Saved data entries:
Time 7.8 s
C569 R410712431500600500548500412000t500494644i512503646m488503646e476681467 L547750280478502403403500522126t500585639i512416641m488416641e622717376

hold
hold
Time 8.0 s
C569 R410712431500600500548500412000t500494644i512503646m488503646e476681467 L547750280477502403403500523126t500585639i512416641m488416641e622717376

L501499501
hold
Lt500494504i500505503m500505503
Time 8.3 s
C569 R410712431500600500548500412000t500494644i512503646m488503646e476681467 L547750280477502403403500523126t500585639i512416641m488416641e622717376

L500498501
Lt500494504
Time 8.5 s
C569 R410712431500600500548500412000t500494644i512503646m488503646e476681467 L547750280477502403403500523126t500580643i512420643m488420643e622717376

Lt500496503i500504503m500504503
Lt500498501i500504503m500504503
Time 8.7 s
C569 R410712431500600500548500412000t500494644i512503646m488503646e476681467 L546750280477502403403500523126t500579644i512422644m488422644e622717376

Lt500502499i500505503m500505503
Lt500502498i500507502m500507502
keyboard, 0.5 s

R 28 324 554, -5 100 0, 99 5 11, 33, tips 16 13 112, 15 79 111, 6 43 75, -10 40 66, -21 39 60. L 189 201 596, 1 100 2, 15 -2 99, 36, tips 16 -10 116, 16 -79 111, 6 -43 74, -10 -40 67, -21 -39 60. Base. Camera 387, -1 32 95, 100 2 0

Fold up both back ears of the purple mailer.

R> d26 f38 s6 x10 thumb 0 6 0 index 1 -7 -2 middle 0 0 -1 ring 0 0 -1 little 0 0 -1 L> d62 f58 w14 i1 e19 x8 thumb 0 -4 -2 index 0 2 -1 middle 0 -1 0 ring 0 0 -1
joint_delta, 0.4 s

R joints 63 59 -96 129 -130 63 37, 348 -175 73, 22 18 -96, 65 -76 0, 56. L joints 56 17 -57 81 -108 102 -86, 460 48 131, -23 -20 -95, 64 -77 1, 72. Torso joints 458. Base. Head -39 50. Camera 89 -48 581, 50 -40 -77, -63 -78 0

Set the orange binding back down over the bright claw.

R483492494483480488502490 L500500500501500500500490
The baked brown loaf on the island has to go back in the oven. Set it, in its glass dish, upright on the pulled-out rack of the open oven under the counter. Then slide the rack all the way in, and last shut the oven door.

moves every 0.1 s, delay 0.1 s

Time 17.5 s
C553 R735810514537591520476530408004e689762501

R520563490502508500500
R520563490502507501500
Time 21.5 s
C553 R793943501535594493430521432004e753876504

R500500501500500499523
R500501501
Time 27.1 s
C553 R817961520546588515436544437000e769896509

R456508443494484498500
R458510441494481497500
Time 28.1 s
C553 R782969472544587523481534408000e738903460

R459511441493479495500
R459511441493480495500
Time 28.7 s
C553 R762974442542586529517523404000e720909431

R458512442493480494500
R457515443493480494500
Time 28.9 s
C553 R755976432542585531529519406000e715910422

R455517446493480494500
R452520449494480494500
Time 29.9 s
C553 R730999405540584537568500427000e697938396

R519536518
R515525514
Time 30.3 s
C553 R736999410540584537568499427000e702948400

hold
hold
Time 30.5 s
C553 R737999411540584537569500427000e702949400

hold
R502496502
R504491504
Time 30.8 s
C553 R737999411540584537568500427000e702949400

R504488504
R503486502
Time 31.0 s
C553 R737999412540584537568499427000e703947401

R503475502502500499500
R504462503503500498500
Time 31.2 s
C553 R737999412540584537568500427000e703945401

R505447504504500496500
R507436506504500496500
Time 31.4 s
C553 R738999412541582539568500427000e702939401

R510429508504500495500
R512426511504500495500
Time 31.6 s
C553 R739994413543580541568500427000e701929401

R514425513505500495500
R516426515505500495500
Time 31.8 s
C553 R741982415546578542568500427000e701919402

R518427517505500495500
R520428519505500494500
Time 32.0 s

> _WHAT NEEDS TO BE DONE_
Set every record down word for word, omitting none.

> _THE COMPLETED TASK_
Time 7.8 s
C569 R410712431500600500548500412000t500494644i512503646m488503646e476681467 L547750280478502403403500522126t500585639i512416641m488416641e622717376

hold
hold
Time 8.0 s
C569 R410712431500600500548500412000t500494644i512503646m488503646e476681467 L547750280477502403403500523126t500585639i512416641m488416641e622717376

L501499501
hold
Lt500494504i500505503m500505503
Time 8.3 s
C569 R410712431500600500548500412000t500494644i512503646m488503646e476681467 L547750280477502403403500523126t500585639i512416641m488416641e622717376

L500498501
Lt500494504
Time 8.5 s
C569 R410712431500600500548500412000t500494644i512503646m488503646e476681467 L547750280477502403403500523126t500580643i512420643m488420643e622717376

Lt500496503i500504503m500504503
Lt500498501i500504503m500504503
Time 8.7 s
C569 R410712431500600500548500412000t500494644i512503646m488503646e476681467 L546750280477502403403500523126t500579644i512422644m488422644e622717376

Lt500502499i500505503m500505503
Lt500502498i500507502m500507502
keyboard, 0.5 s

R 28 324 554, -5 100 0, 99 5 11, 33, tips 16 13 112, 15 79 111, 6 43 75, -10 40 66, -21 39 60. L 189 201 596, 1 100 2, 15 -2 99, 36, tips 16 -10 116, 16 -79 111, 6 -43 74, -10 -40 67, -21 -39 60. Base. Camera 387, -1 32 95, 100 2 0

Fold up both back ears of the purple mailer.

R> d26 f38 s6 x10 thumb 0 6 0 index 1 -7 -2 middle 0 0 -1 ring 0 0 -1 little 0 0 -1 L> d62 f58 w14 i1 e19 x8 thumb 0 -4 -2 index 0 2 -1 middle 0 -1 0 ring 0 0 -1
joint_delta, 0.4 s

R joints 63 59 -96 129 -130 63 37, 348 -175 73, 22 18 -96, 65 -76 0, 56. L joints 56 17 -57 81 -108 102 -86, 460 48 131, -23 -20 -95, 64 -77 1, 72. Torso joints 458. Base. Head -39 50. Camera 89 -48 581, 50 -40 -77, -63 -78 0

Set the orange binding back down over the bright claw.

R483492494483480488502490 L500500500501500500500490
The baked brown loaf on the island has to go back in the oven. Set it, in its glass dish, upright on the pulled-out rack of the open oven under the counter. Then slide the rack all the way in, and last shut the oven door.

moves every 0.1 s, delay 0.1 s

Time 17.5 s
C553 R735810514537591520476530408004e689762501

R520563490502508500500
R520563490502507501500
Time 21.5 s
C553 R793943501535594493430521432004e753876504

R500500501500500499523
R500501501
Time 27.1 s
C553 R817961520546588515436544437000e769896509

R456508443494484498500
R458510441494481497500
Time 28.1 s
C553 R782969472544587523481534408000e738903460

R459511441493479495500
R459511441493480495500
Time 28.7 s
C553 R762974442542586529517523404000e720909431

R458512442493480494500
R457515443493480494500
Time 28.9 s
C553 R755976432542585531529519406000e715910422

R455517446493480494500
R452520449494480494500
Time 29.9 s
C553 R730999405540584537568500427000e697938396

R519536518
R515525514
Time 30.3 s
C553 R736999410540584537568499427000e702948400

hold
hold
Time 30.5 s
C553 R737999411540584537569500427000e702949400

hold
R502496502
R504491504
Time 30.8 s
C553 R737999411540584537568500427000e702949400

R504488504
R503486502
Time 31.0 s
C553 R737999412540584537568499427000e703947401

R503475502502500499500
R504462503503500498500
Time 31.2 s
C553 R737999412540584537568500427000e703945401

R505447504504500496500
R507436506504500496500
Time 31.4 s
C553 R738999412541582539568500427000e702939401

R510429508504500495500
R512426511504500495500
Time 31.6 s
C553 R739994413543580541568500427000e701929401

R514425513505500495500
R516426515505500495500
Time 31.8 s
C553 R741982415546578542568500427000e701919402

R518427517505500495500
R520428519505500494500
Time 32.0 s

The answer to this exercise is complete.